A defense of the running fix

To the editor: I was intrigued by the recent article by Prof. John Karl (The nonsensical running fix, Issue #190) on running fixes in celestial navigation.
In the 1960s — long before GPS — I was a navigation officer on tramp ships. We must have made thousands of celestial observations to find our position at sea. All we had was a sextant, time piece, nautical almanac and sight reduction tables. Most of the time, multiple LOPs went through the same position; giving us an accuracy of half a mile.

The first thing I noticed in the article was the distinction made between the dead reckoning (DR) position and the estimated position (EP). Some people believe that dead reckoning was derived from deduced reckoning, whereby you use all the information at hand to arrive at a conclusion. Mr. Karl uses only part of the available information to come up with a DR position and then upgrades this by using leeway, currents, etc., to arrive at an EP. Common sense dictates to use all the available information right away.

Then Mr. Karl goes on: “Short-run fixes, such as in a round of star shots taken over a relatively short time from a slow vessel may well have better DR accuracy than LOP accuracy…”

In case of a bad horizon, I would agree. However, if your celestial navigation skills are so inept and you put more faith in the DR position than in your fix, you may want to consider hanging up your sextant.

I have trouble following the professor’s reasoning, as I am not sure what’s wrong with advancing an old LOP to a new one. When I was 3rd officer I stood the 0800 to 1200 watch and used to shoot the morning sun with an azimuth (Z) of less 150° when we were north of the sun’s declination, or more than 30° if the sun passed north of our position. In either case, the morning LOP would form an angle of at least 30° with the 90°-270° noon sight. When the sun is close to your zenith, Z changes very fast from east to west and the time between sun shot and noon sight can be short, so errors in advancement remain small.

When I was 2nd officer and stood the 1200 to 1600 watch, I used to shoot the afternoon sun when Z was about 30° different from the noon sight and advanced the latter. When I felt really ambitious and the moon and Venus were above the horizon and the LOPs made good cuts, I shot those in addition to the sun to make brownie points with the Old Man (the Captain). At dawn or dusk we shot a number of stars.

With reference to the article’s last paragraph in the second column on page 52, I still have trouble understanding how the EP or DR position can be better than the RFIX. The problem of LOPs crossing at narrow angles is very easy to solve.
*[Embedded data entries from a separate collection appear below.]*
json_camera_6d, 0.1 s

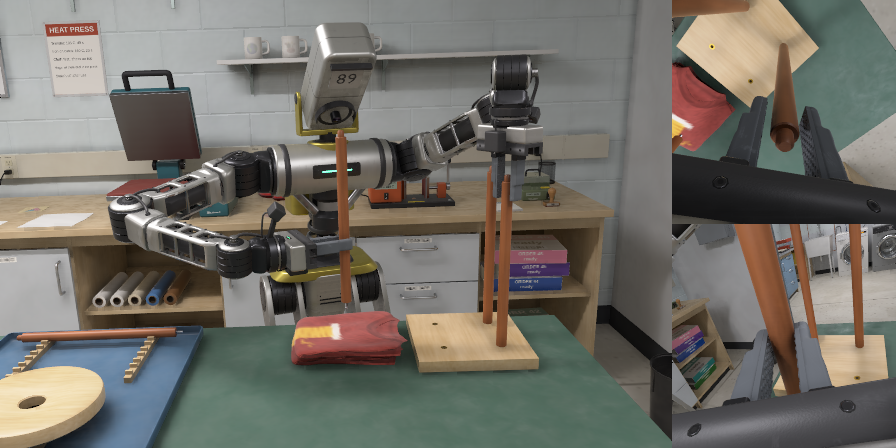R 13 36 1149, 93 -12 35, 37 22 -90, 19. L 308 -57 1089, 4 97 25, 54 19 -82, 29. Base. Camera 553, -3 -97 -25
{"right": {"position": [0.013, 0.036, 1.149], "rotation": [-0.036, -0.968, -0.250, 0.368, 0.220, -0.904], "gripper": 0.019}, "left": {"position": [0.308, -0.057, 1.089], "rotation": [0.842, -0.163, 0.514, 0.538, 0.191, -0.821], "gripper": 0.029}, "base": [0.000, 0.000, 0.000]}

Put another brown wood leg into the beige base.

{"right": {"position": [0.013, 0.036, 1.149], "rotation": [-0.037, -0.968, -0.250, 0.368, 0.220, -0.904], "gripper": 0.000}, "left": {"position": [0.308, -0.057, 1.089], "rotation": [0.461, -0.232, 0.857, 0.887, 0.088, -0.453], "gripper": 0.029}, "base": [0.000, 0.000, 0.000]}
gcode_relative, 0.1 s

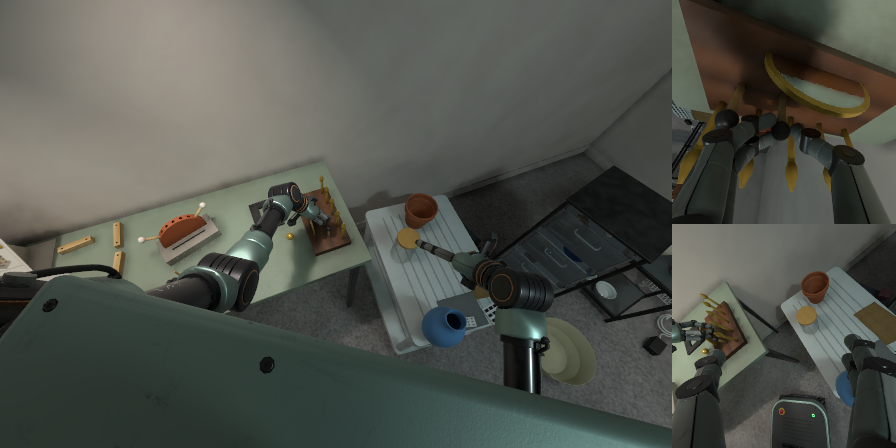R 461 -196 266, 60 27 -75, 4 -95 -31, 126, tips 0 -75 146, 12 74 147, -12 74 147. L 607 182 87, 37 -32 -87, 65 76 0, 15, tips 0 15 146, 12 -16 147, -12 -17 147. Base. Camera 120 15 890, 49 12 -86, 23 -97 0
Don’t use them; wait for a better opportunity! When you miss the noon sight, due to let’s say clouds obscuring the sun, or fog at the horizon, but are able to take a sun shot within a few minutes before or after meridian passage, there is a simplified calculation to convert the LOP into a noon sight.

—Don Dykstra is a former merchant mariner who lives and works in Houston, Texas.
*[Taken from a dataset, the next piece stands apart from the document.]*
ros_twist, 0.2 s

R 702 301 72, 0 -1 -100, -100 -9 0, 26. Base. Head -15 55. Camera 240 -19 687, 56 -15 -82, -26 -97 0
John Karl responds: Dead reckoning usually means determining a ship’s position by advancing a previous position using courses and distances. The EP is the most probable position of a craft, determined from incomplete data or data of questionable accuracy (Bowditch, 1962). In this spirit, as I described in the article, I used DR to mean a position that was degraded by using any information of lesser quality, and the EP to be the position whose accuracy was upgraded by the addition of better information, such as by the acquisition of an LOP.

In the case of a round of star shots, the dead reckoning referenced is between LOPs within this round. Because of the relatively short time between these LOPs, the DR accuracy is usually better than celestial LOP accuracy, particularly in slow moving vessels. This is an example where the traditional running fix (TRF) is, indeed, appropriate. And as the article said, we’re addressing the opposite case, where the DR accuracy is worse than the LOP accuracy.

As can be seen in the article’s Figure 3, the trouble with the TRF is that it assumes the DR track perpendicular to LOP1 is perfectly accurate, while the DR track parallel to LOP1 can have an unlimited error. This is never true, in fact, it’s nonsensical. This is equivalent to saying we had no idea whatsoever of the ship’s position along LOP1 when it was acquired — again, never true.

In contrast to the TRF, the EPRF assumes only that (1) DR2 is the best estimate of the ship’s position, given all the information used in the DR, and (2) that LOP2 is appreciably more accurate. Thus any such newly-acquired LOP must improve the DR position, even one parallel to LOP1, as shown in the nearby figure. To not use the information from these new LOPs would be nonsensical.

In the old days when longitude was determined solely by dead reckoning, noon sun shots taken on successive days determined the latitude. Then just before a noon shot, the ship’s current position was the previous day’s noon position updated by DR. This current DR position was then improved to an EP by the addition of a new east-west sun line. In plotting terms, this is drawing a line from the current DR position perpendicular to the new sun LOP — that’s an EPRF that even the old man accepted.